Starmer garantiu que “muito antes” das operações militares dos Estados Unidos e de Israel, o Reino Unido já havia mobilizado suas próprias capacidades na região para defender seus interesses, como fez logo após o início da troca de ataques entre as partes.
“Derrubamos vários drones, pelo menos um dos quais se dirigia a uma base militar britânica”, disse Starmer em uma coletiva de imprensa, na qual confirmou que os Estados Unidos foram autorizados a usar suas instalações apenas para “operações defensivas” que também beneficiam os interesses do Reino Unido.
“Manteremos esse escudo”, disse Starmer, que insistiu que o Reino Unido não recebeu nenhum pedido de Washington para usar essas bases até sábado à tarde, quando já havia começado a operação que o presidente dos Estados Unidos, Donald Trump, chamou de “Fúria Épica”.

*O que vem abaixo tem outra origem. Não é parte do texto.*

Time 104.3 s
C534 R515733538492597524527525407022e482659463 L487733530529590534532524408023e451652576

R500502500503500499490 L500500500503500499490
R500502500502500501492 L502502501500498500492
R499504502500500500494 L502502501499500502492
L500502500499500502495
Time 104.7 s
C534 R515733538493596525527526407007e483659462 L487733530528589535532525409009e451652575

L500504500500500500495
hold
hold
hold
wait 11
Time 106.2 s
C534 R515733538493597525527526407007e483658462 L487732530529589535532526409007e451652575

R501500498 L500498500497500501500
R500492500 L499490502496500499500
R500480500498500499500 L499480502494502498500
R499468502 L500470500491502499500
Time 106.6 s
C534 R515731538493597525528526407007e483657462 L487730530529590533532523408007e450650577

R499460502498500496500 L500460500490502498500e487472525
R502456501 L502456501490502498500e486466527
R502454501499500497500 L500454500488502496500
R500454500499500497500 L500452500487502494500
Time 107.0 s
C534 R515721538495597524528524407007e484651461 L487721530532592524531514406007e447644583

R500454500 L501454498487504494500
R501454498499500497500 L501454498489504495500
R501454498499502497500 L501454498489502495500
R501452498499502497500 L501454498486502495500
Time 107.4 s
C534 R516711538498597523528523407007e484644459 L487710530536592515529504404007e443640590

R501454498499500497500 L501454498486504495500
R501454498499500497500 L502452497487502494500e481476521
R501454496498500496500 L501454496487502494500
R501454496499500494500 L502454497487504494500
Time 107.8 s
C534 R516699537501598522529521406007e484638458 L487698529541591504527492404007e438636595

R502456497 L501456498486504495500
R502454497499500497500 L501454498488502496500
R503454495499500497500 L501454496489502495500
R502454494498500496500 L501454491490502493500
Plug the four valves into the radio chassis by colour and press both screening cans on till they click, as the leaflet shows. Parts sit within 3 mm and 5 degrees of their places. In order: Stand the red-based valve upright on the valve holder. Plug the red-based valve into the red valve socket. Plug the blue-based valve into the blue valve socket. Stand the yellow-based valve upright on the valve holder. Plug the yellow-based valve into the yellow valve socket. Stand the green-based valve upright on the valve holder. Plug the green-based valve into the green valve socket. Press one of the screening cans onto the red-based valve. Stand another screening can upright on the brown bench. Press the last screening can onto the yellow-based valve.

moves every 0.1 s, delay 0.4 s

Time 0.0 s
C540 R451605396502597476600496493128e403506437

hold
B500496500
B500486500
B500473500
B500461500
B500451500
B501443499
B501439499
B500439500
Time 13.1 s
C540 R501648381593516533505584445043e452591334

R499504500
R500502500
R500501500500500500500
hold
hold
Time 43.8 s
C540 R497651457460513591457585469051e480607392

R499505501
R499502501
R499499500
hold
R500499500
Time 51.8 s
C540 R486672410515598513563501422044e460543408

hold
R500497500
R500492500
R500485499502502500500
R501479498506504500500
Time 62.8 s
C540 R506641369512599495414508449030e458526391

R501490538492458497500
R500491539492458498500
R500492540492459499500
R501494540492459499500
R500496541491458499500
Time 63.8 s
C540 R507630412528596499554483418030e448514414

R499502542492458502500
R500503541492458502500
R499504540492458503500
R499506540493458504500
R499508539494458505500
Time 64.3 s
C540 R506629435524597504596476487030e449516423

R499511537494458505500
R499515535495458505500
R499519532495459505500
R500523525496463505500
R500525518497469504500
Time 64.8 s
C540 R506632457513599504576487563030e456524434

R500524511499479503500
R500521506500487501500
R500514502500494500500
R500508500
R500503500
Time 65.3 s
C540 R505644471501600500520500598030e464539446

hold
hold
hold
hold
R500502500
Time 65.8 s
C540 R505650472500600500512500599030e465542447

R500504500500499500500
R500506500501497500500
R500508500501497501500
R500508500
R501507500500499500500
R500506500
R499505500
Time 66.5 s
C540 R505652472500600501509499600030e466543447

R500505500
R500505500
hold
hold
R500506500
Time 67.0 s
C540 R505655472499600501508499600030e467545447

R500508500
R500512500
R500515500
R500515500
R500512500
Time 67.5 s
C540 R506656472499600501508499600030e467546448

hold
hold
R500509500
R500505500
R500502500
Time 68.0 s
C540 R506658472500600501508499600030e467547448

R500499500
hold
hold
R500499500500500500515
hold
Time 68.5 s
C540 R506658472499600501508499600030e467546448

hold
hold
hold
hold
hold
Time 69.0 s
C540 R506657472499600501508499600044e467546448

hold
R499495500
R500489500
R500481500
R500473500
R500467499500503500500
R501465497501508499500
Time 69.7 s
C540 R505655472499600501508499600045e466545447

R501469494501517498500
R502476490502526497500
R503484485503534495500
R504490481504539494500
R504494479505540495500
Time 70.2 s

Nesse sentido, ele explicou que não foi necessário tomar uma decisão até então, que finalmente contou com a unanimidade de todo o seu gabinete. É por isso que ele repreendeu aqueles que, neste momento, em meio a uma grande incerteza, tentam dividir a sociedade britânica. “Como nação, devemos nos unir neste momento. Os cidadãos que estão presos na região, assustados e precisando de ajuda, são de todas as origens. As Forças Armadas que os protegem também são de todas as origens. O que nos une é nossa humanidade comum e nosso amor por este país”, disse ele. Starmer estimou em cerca de 4.000 o número de cidadãos britânicos que conseguiram voltar em voos comerciais dos Emirados Árabes Unidos, embora as autoridades tenham registrado mais de 140.000 espalhados por toda a região.
Essas tarefas são “enormes” e “muito maiores do que a evacuação do Afeganistão”, disse ele, em alusão à saída em massa de milhares de pessoas de Cabul após a chegada do Talibã em agosto de 2021. “Não vai acontecer da noite para o dia, mas não vamos parar até que nosso povo esteja seguro”, enfatizou.